Radiohead, “I Promise”, in https://www.youtube.com/watch?v=0sFvFVkeGVg
Ó deus do ócio, se é que te é dado a teres
existência, desnivela do oráculo a serviço as coisas cheias de seriedade,
enfeita o crepúsculo com a nata viva do repouso, propagando o convencimento de
que o dia posterior terá a mácula da preguiça. Desfaz os vestígios de pecado
que possam naufragar a medula das gentes assim afetadas: não tingem as bainhas
da existência os módicos levitares tomados pela madraça atitude.
Componham-se as mesas a eito – ordena o
putativo deus do ócio. Nelas amesendem os porventura hereges cultores da inação.
Depois, deitem as cartas para a mesa, num jogo estulto que apenas serve para
tender o tempo vítreo que se arrasta, indolente, pela tarde fora. O deus do ócio
cuida de aparafusar os ponteiros do relógio, para deles não sobrar a impressão
que o tempo flui à medida convencionada. O deus do ócio tratou de procrastinar
o tempo por intermédio da areia que meteu na engrenagem dos solipsistas relógios.

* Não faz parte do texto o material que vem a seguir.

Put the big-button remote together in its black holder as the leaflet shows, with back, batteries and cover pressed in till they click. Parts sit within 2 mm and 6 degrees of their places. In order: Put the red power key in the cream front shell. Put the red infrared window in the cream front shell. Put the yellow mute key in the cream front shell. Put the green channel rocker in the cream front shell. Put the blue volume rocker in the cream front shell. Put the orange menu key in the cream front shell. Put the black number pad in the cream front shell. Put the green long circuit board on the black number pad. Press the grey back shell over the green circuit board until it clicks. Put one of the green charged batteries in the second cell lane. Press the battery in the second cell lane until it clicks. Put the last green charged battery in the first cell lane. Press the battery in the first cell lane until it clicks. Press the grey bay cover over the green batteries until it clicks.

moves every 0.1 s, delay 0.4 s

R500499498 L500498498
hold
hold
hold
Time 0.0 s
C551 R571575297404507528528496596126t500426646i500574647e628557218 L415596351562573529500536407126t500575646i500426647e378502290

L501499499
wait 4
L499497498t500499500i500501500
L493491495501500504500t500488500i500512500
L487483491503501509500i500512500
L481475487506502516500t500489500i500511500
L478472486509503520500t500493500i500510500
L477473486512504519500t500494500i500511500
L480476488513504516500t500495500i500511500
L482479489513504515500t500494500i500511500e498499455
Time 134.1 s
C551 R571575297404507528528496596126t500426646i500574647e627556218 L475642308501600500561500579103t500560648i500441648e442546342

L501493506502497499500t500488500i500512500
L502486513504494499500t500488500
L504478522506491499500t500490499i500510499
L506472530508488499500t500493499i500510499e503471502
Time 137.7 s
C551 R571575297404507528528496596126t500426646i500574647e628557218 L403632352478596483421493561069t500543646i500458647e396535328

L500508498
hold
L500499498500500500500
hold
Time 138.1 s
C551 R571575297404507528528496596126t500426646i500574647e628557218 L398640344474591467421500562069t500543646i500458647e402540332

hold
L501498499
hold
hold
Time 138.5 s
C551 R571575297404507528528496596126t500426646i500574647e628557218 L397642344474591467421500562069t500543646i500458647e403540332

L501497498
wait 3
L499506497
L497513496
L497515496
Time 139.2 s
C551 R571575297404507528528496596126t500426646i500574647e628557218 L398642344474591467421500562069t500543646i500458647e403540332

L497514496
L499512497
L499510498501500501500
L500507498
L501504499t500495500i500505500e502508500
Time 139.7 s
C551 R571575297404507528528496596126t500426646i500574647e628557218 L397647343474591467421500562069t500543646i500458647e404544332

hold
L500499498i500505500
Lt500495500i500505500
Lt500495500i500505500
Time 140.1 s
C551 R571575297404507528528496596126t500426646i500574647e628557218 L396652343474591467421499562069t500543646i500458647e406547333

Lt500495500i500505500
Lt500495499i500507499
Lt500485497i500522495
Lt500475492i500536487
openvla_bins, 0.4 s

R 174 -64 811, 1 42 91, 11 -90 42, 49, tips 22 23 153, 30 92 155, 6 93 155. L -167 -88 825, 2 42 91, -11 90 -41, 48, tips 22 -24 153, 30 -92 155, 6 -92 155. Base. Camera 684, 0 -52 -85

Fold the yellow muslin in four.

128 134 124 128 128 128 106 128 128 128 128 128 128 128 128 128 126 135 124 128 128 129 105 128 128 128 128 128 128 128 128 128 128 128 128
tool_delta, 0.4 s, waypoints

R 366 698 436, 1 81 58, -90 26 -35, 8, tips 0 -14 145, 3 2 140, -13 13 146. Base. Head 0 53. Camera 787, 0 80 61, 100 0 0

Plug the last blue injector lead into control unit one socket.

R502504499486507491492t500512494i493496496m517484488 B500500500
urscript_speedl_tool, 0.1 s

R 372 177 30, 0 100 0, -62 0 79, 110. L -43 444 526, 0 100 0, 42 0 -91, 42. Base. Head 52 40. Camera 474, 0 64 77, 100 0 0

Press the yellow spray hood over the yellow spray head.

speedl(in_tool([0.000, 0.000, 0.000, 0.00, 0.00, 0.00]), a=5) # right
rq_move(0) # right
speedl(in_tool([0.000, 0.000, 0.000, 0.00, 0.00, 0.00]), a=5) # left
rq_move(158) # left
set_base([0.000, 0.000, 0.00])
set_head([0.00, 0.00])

A tribo emacia os pundonores enquanto a dança hedonista coloniza o palco. É como
se as gentes estivessem imersas numa doce letargia e, fora do letargo, nada
houvesse a importuná-las. O próprio tempo, esvaziado de teor.
O deus do ócio, exultante, mandou que os licores
diáfanos corressem as mesas enquanto as gentes tratavam de eleger generais em
sua representação, antecipando as incongruências de que viriam acusadas. Mal tomaram
o gosto à dionísia representação do abrandamento das horas, dos dias reincidentes
que pareciam não ter a habitual moldura obnóxia, as gentes despojaram-se das
pesadas indumentárias de outrora, intransigindo em tudo o que fosse vestígio que
o pretérito deixasse em legado. De boca em boca, corriam alegres palavras
debruadas ao veludo que seria aprovisionamento invernal. Não havia agendas, nem
calendas devidamente assinaladas, nem o enclausurar das pessoas à batuta tirana
dos apoderados do tempo, ou imposturas afins.
Os candeeiros apenas atiravam uma luz fímbria
sobre a escuridão, não dissipando toda a penumbra. Ao menos, ninguém se empenhava
na translúcida transposição das suas fracas partes. Mal por mal, antes o teatro
que a dantesca posse do tempo assim terçado.